The exercise: let $f:\Bbb R \to \Bbb R$ a $2\pi$-periodic function which:

a)is continuous at $0$ and integrable at $[-\pi,\pi]$.

b)$\hat{f}(n)\geq 0 $ for all $n \in \Bbb Z$ where $\hat{f}(n)$ is n-th Fourier coefficient of $f.$

Show that under these conditions the Fourier series of $f$ converges to $f(t)$ for Lebesgue almost everywhere in $[-\pi,\pi]$. Equivelently , $\sum_{n\in \Bbb Z} \hat{f}(n)e^{int}=f(t)$ for lebesgue almost everywhere.

What i have done so far:

1st)We know that if $t\in Leb(f)$ then $\sigma_n(f)(t)\to f(t)$ where $\sigma_n(f)(t)=(K_n*f)(t)$ with $K_n$ the n-th Fejer kernel.

2nd)Since f is continuous at $0$ we know that $\sigma_n(f)(0)\to f(0)$ from fejer's lemma.
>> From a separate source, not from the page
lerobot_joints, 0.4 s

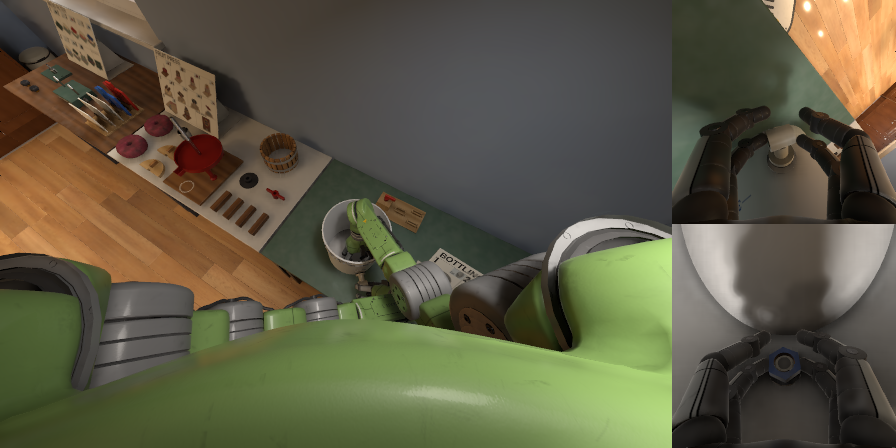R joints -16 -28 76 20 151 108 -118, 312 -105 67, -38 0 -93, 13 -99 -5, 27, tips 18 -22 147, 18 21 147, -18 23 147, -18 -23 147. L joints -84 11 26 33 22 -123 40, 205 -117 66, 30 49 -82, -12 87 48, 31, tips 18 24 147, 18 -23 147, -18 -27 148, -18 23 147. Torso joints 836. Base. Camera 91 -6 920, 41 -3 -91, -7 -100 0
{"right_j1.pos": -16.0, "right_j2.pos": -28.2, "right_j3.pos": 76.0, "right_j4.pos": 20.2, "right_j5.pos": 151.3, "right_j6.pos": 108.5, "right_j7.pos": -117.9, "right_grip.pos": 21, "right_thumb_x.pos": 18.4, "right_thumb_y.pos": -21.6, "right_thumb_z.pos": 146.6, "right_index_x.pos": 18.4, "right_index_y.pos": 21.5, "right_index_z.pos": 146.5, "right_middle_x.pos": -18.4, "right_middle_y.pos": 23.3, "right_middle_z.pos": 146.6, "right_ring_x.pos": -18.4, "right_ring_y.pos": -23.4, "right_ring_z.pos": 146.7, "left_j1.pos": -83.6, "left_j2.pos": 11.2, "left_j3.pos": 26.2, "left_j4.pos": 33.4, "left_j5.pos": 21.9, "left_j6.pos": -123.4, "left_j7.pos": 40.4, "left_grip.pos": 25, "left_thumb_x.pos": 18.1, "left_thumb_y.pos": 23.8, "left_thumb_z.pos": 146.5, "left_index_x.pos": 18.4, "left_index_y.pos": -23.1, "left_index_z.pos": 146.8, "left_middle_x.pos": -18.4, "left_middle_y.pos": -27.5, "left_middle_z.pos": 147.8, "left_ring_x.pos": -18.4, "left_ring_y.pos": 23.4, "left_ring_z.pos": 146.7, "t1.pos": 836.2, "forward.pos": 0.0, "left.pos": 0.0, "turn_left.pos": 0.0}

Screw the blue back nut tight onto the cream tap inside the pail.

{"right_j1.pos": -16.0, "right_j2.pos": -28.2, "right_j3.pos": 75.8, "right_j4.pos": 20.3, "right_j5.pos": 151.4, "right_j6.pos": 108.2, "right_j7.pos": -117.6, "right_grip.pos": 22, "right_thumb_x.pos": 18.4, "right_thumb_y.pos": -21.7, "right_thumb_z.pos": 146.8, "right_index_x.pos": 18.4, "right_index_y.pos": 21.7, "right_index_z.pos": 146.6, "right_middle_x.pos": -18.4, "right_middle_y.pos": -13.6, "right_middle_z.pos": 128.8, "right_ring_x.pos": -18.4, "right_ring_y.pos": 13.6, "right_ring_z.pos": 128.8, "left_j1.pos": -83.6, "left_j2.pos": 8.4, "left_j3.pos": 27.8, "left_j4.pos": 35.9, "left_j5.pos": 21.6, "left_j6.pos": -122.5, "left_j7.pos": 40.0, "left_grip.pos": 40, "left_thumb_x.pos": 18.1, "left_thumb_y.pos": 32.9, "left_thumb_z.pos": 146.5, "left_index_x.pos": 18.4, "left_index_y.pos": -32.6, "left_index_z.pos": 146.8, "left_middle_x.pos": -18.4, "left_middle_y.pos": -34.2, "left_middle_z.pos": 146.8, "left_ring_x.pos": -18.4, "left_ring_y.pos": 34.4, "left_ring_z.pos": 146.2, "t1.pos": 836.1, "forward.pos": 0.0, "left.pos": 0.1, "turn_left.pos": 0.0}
With this i get

that $\lim_{n\to \infty}\sum_{k=1}^{n} (1-\frac{k}{n+1})\hat{f}(k)=\frac{f(0)-\hat{f}(0)}{2}$. Because $\sigma_n (f)(0)=\sum_{k=-n}^{n} (1-\frac{|k|}{n+1}) \hat{f}(k)$.

3rd)I have expressed the $s_n(f)(t)=\sum_{k=-n}^{n} \hat{f}(k)e^{ikt}$ in terms of $\sigma_n (f)(t)$ like this

$s_{n+1} (f)(t)=\sigma_{n+1}(f)(t) +\sum_{k=-(n+1)}^{n+1}\frac{|k|}{n+2}\hat{f}(k)e^{ikt}$.

Now i want to take $n\to \infty$ but i need to show that the second term goes to $0$.But i dont know how to procceed

Any ideas? :)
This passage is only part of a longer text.